BackgroundRodents of the genus Mus represent one of the most valuable biological models for biomedical and evolutionary research. Out of the four currently recognized subgenera, Nannomys (African pygmy mice, including the smallest rodents in the world) comprises the only original African lineage. Species of this subgenus became important models for the study of sex determination in mammals and they are also hosts of potentially dangerous pathogens. Nannomys ancestors colonized Africa from Asia at the end of Miocene and Eastern Africa should be considered as the place of their first radiation. In sharp contrast with this fact and despite the biological importance of Nannomys, the specimens from Eastern Africa were obviously under-represented in previous studies and the phylogenetic and distributional patterns were thus incomplete.ResultsWe performed comprehensive genetic analysis of 657 individuals of Nannomys collected at approximately 300 localities across the whole sub-Saharan Africa. Phylogenetic reconstructions based on mitochondrial (CYTB) and nuclear (IRBP) genes identified five species groups and three monotypic ancestral lineages.

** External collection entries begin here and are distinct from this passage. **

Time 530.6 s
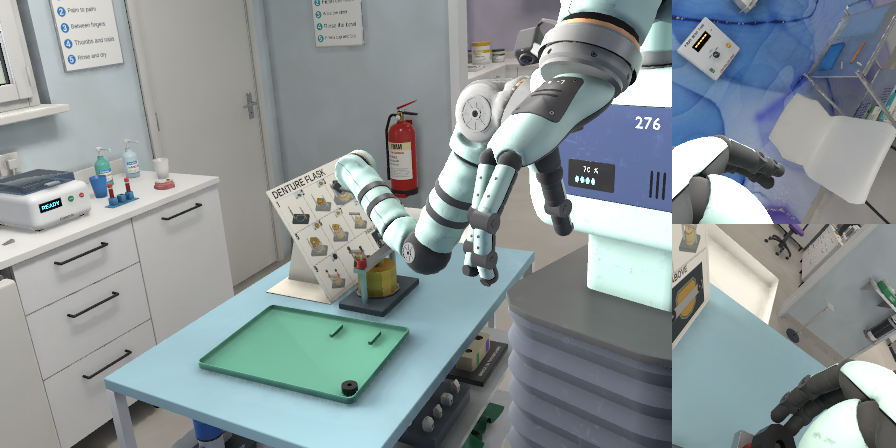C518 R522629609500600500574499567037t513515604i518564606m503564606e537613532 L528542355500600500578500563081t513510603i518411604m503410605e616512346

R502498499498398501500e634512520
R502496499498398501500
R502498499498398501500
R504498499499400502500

We provide evidence for important cryptic diversity and we defined and mapped the distribution of 27 molecular operational taxonomic units (MOTUs) that may correspond to presumable species. Biogeographical reconstructions based on data spanning all of Africa modified the previous evolutionary scenarios. First divergences occurred in Eastern African mountains soon after the colonization of the continent and the remnants of these old divergences still occur there, represented by long basal branches of M. (previously Muriculus) imberbis and two undescribed species from Ethiopia and Malawi. The radiation in drier lowland habitats associated with the decrease of body size is much younger, occurred mainly in a single lineage (called the minutoides group, and especially within the species M. minutoides), and was probably linked to aridification and climatic fluctuations in middle Pliocene/Pleistocene.ConclusionsWe discovered very high cryptic diversity in African pygmy mice making the genus Mus one of the richest genera of African mammals. Our taxon sampling allowed reliable phylogenetic and biogeographic reconstructions that (together with detailed distributional data of individual MOTUs) provide a solid basis for further evolutionary, ecological and epidemiological studies of this important group of rodents.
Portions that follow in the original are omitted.